Жолкевский покинул Москву во второй половине октября, сдав главное начальствование над польскими войсками Гонсевскому. С собой он захватил пленного царя Василия с братьями, привезя их в королевский стан. «Етман же приде с царем Василием х королю под Смоленеск, – говорит летописец, – и поставиша их перед королем и объявляху ему свою службу. Царь же Василей ста и не поклонися королю. Они же ему все рекоша: „поклонися королю“. Он же крепко мужественным своим разумом напоследок живота своего даде честь Московскому государству и рече им всем: „Не довлеет Московскому царю поклонитися королю; то судьбами есть праведными и Божиими, что приведен я в плен; не вашими руками я взят бых, но от Московских изменников, от своих раб отдан бых“. Король же и вся рада паны удивишася ево ответу»11.

Отправленное посольство под Смоленск уже по дороге писало в Москву, что королевские войска разорили Ржевский и Зубцовский уезды, но не смогли овладеть Осташковом. Русских же людей приезжающих в Смоленск, заставляют присягать не Владиславу, а королю: кто на это соглашается, тех отпускают с грамотами на вотчины и имения, а упорствующих держат под стражей. Вместе с тем, сообщалось и то, что вопреки договору с Жолкевским, Сигизмунд всячески старается овладеть Смоленском.

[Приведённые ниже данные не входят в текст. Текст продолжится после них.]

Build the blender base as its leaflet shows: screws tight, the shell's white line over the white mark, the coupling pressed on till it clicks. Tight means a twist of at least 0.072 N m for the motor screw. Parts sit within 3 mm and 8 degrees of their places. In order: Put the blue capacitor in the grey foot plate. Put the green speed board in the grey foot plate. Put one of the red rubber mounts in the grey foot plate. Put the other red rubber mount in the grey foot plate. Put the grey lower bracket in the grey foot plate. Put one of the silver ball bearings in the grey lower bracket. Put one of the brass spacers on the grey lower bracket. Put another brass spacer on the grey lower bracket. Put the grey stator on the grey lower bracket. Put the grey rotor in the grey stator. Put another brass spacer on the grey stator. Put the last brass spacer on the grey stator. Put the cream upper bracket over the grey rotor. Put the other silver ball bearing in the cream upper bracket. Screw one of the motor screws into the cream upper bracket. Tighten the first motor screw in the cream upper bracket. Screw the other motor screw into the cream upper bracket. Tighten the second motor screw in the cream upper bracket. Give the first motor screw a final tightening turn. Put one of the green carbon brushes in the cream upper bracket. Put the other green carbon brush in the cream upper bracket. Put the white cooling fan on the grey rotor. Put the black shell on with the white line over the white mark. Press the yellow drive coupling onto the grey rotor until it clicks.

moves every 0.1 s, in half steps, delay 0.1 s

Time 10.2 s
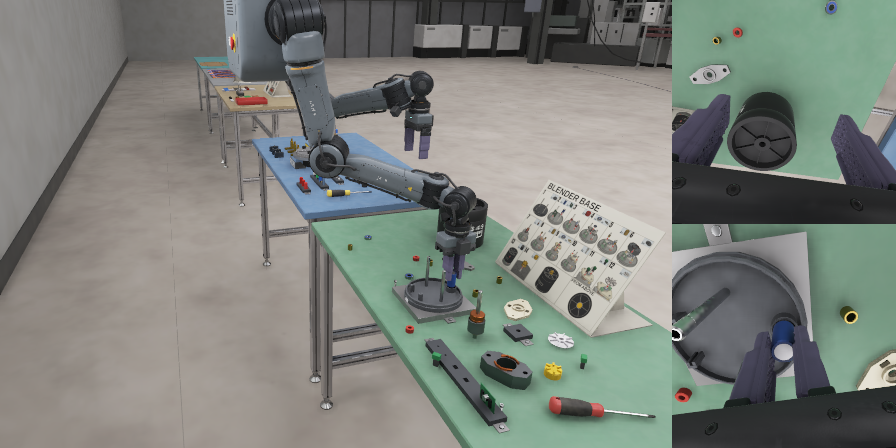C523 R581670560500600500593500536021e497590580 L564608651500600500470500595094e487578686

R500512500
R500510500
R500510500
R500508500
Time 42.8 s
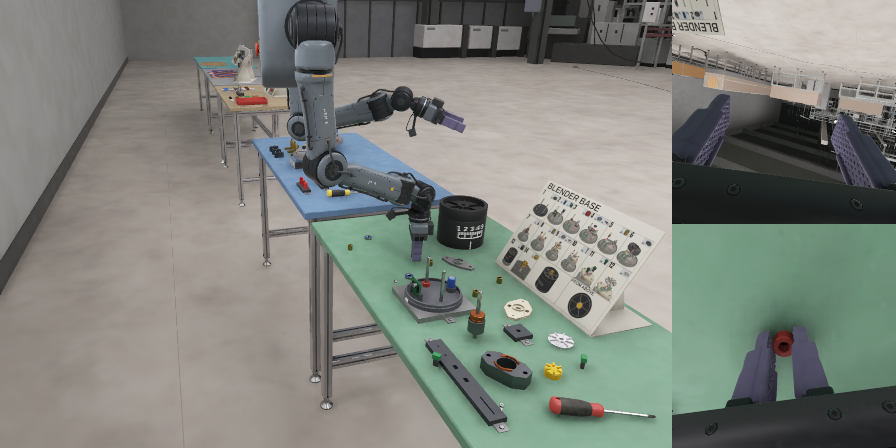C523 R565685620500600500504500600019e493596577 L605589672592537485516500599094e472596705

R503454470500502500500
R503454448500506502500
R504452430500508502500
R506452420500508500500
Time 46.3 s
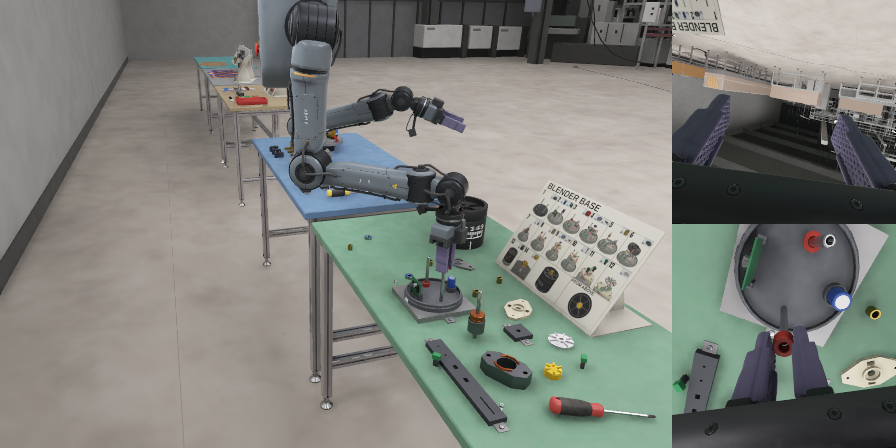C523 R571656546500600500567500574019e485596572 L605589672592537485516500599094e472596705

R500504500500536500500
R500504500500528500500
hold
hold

Посольство прибыло в расположение королевских войск 7 октября, прием король «начал с того, – говорит И. Е. Забелин, – что не давал послам кормов и поставил их в поле, в шатрах, как будто была летняя пора»12.

12 октября посольство «било челом» Сигизмунду, чтобы он отпустил Владислава на царство. На это им весьма уклончиво отвечал великий канцлер Лев Сапега, что король хочет водворить спокойствие в Московском государстве, а для переговоров назначит время.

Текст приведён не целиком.